I didn’t want to remember all those things that happened next—the arguing and the hopeless feeling of desperate sadness. I cried and drank most nights, apart from when I frantically applied for any job I could find. Something far away from London that I could get myself stuck into. I wanted something hectic with long shifts, where I could get lost in just being a doctor and forget about being me.

I’d never even heard of Chistleworth, but there was a job for a GP there at a small clinic that sold itself on its great location and experienced colleagues, and I was invited to visit. Three weeks later, me and my pathetic-looking suitcase walked into the lobby of The Chistleworth Nordic Star Hotel, the cool budget hotel for the “savvy business traveller”.

I was neither cool, savvy nor a business traveller, but here I was homeless and in need of a bed for the next couple of weeks while waiting for the small house I’d bought, without even viewing, to become available for me to move into. Chistleworth was far enough north that I could splash out on more than just a bedsit, but the truth was, the dilapidated two-bed wreck that I now owned, was the only house in town I could afford.

I was back to square one. Broke, single, and with nothing to show for my entire adult life, apart from the name badge that I would pin to my chest.

Daniel Gilbert, GP

That’s me. I’d been a doctor for years, working in busy practices all over London. I’d done stints in Emergency rooms, worked in hospital clinics, and even considered taking up a locum Consultant post at St Thomas’s… before Justine left me and put an end to that idea.

I didn’t want to think about Justine. I didn’t want to think at all. Instead, I spent my days living in a sterile hotel room that didn’t offer me any of the comfort and warmth the website had guaranteed.

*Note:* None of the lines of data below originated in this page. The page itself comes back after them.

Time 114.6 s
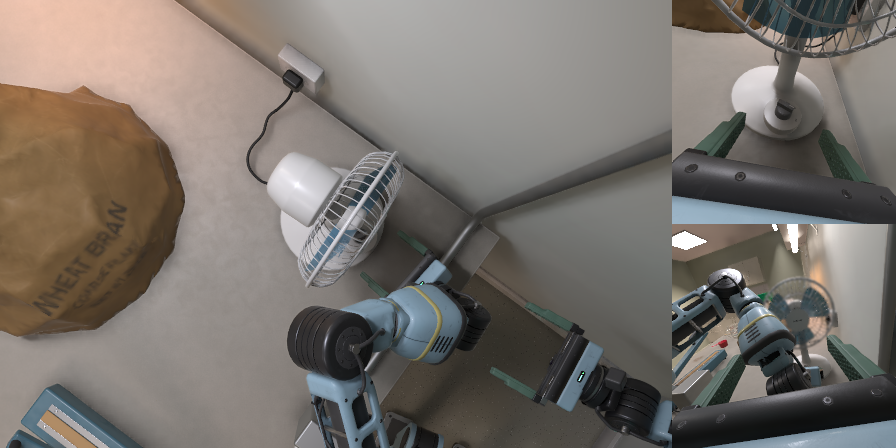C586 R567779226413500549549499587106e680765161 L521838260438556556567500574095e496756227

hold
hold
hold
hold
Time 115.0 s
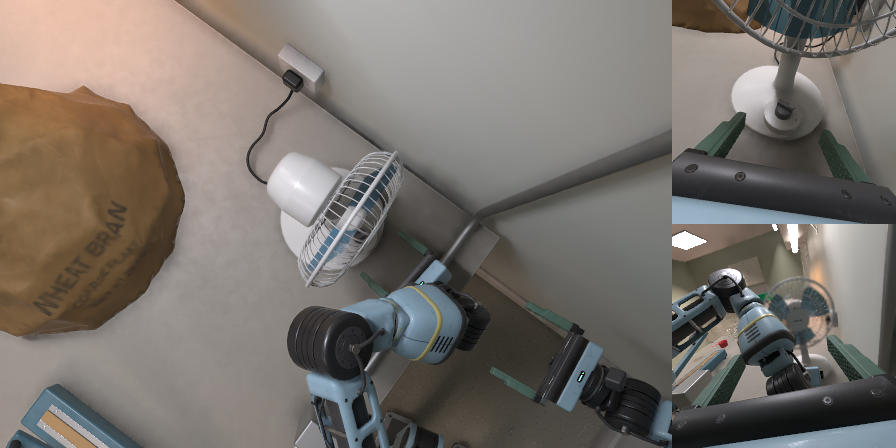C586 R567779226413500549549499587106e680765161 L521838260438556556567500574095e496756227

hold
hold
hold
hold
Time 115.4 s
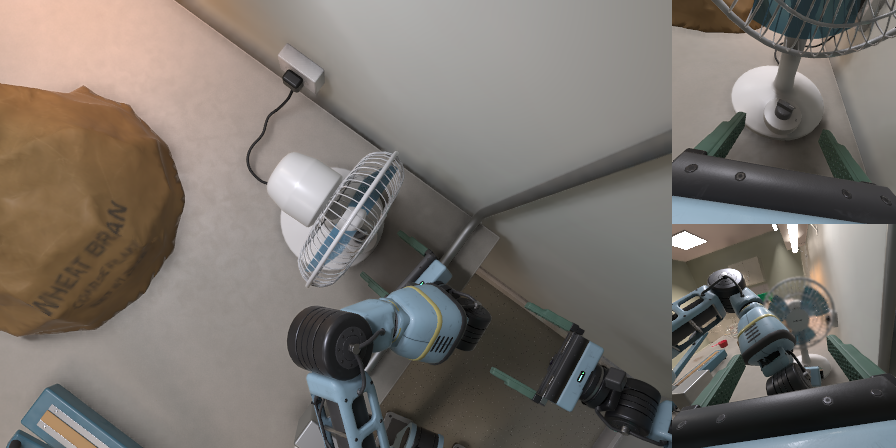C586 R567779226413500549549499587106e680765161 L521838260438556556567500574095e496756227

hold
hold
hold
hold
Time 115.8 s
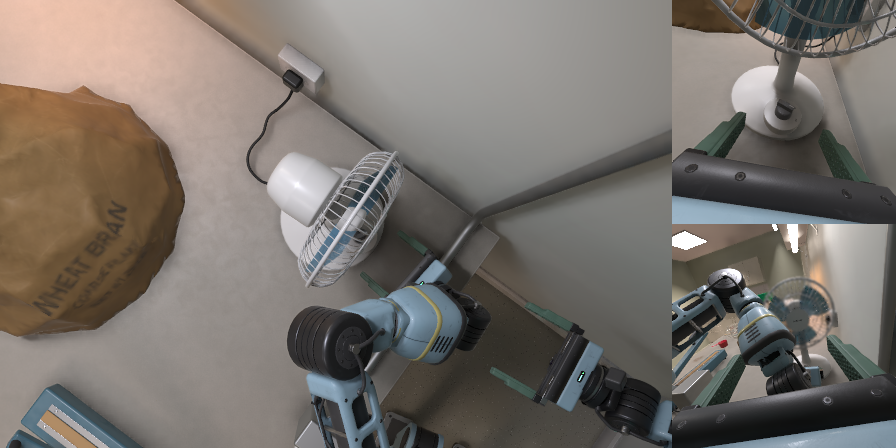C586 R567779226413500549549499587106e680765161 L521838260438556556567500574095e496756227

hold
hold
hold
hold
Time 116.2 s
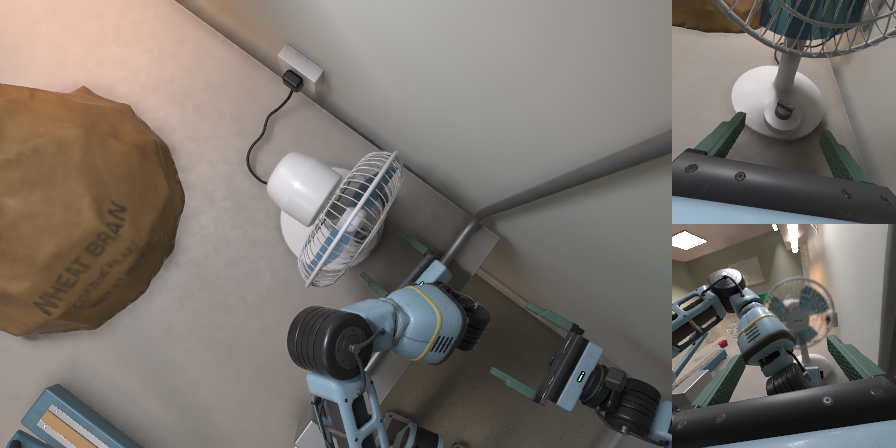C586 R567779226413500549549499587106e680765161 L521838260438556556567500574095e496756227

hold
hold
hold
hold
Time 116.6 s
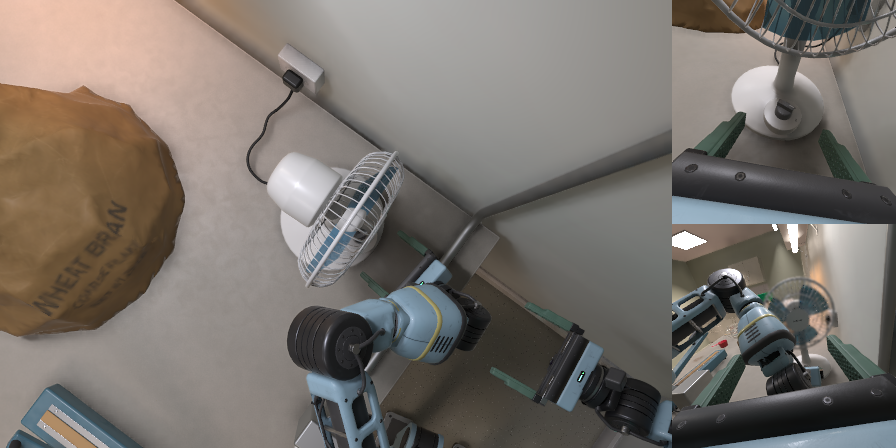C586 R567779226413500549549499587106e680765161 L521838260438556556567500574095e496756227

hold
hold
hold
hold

I was cold, depressed, antsy, and taking my bike on long excursions around the town, riding up and down the road of the building I’d bought to live in. A dull-looking terrace, with windows that needed a truckload of paint, and a front door that looked flimsy enough to kick right in.

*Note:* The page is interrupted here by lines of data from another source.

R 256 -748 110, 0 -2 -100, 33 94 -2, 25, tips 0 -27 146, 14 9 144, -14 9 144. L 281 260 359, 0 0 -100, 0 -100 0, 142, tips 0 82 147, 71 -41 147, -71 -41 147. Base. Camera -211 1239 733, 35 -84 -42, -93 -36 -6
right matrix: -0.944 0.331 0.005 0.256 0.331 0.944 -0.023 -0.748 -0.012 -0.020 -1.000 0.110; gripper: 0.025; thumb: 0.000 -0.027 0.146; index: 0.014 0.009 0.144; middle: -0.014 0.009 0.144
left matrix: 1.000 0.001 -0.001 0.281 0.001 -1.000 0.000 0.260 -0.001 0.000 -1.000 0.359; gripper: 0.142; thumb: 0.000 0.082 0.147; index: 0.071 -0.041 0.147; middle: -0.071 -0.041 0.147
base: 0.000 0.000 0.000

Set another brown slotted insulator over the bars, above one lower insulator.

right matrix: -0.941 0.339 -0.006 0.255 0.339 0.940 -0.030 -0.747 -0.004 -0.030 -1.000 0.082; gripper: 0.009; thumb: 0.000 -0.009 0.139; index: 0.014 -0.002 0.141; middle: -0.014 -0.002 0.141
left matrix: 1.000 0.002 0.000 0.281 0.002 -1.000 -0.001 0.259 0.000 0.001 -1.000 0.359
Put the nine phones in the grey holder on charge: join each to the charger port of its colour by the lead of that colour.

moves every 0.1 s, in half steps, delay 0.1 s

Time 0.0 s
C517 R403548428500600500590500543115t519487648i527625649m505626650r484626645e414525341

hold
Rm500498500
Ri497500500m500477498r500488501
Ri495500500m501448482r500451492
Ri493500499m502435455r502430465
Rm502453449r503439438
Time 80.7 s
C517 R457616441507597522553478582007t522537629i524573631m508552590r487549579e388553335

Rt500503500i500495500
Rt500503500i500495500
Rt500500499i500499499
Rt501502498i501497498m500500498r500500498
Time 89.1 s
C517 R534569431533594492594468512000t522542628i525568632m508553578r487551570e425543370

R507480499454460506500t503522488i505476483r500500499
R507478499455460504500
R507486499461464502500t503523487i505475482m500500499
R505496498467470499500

I would need a builder, which was obvious. I would also need a bankruptcy deal and a straitjacket, after buying something I’d never seen. It had been a moment of madness, agreeing to all of this. Another well-aimed arrow in the sparring with Justine, trying to outmanoeuvre each other in our fake newfound happiness. She boasted about the superior qualities and traits of her new man. I retaliated with fake words of financial freedom and a future in the countryside. She laughed at me. I pitied her.

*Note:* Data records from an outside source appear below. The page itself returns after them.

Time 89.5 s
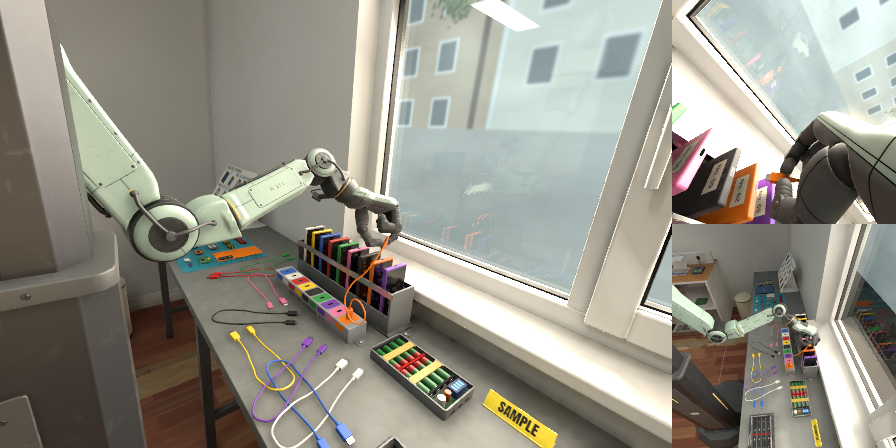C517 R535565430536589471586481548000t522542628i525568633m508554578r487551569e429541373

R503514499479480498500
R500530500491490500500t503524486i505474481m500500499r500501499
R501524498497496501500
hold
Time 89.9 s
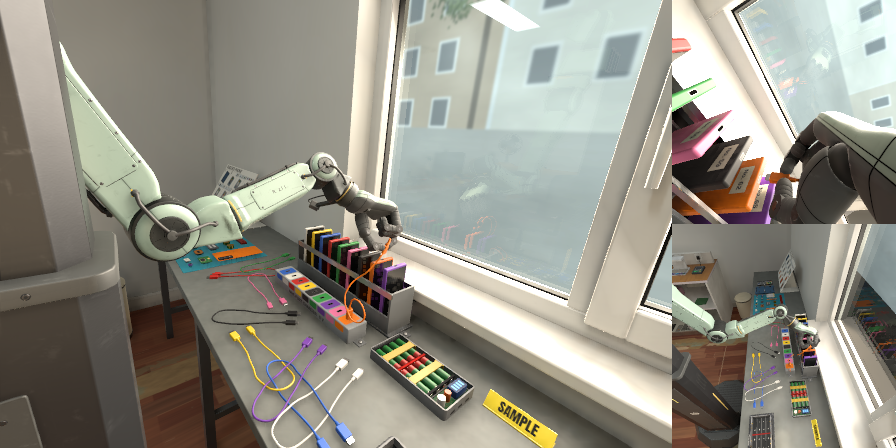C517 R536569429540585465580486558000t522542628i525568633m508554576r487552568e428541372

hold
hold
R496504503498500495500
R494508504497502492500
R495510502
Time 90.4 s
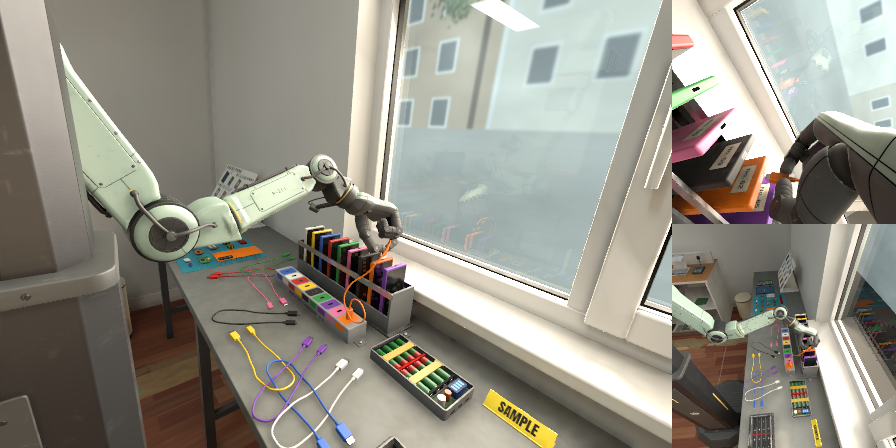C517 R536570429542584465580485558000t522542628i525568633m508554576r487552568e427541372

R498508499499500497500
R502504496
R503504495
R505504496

The fairytale I had made up in my head, was nothing like the existence I now suffered. Instead I wheeled my now-muddy bike through the glass doors at the Nordic Star Hotel, hoping the receptionist would once again let me store it in the baggage room. I was tired and fed up, the bike an obvious mistake, and I was trailing dirt behind me over the rustic wooden flooring. I couldn’t see the bubbly lady who I usually dealt with. Instead, there was a man sat behind the desk, his head bent over a book, scribbling something on a thick notepad. The Chistleworth Nordic Star Hotel didn’t believe in the traditional reception desk. Instead, pushing their concept of a Barception, where you were offered a drink with your key and could enjoy a nightly meal by the fireside rustic bar… ception.

I had brought all my meals to my room so far, enjoying the solitude of not having to be social with anyone, nor worry if I spilt ketchup on my shirt. I hadn’t worn a proper shirt for weeks, since resigning from my job in London. Hadn’t combed my hair either, by the looks of it, or bothered with deodorant. I had slobbed my way through the days, ignoring the festive decorations and invitations for Christmas drinks from friends back in London—friends that I would swiftly delete from my phone. That wasn’t my life anymore. They were Justine’s friends. Part of Justine’s life.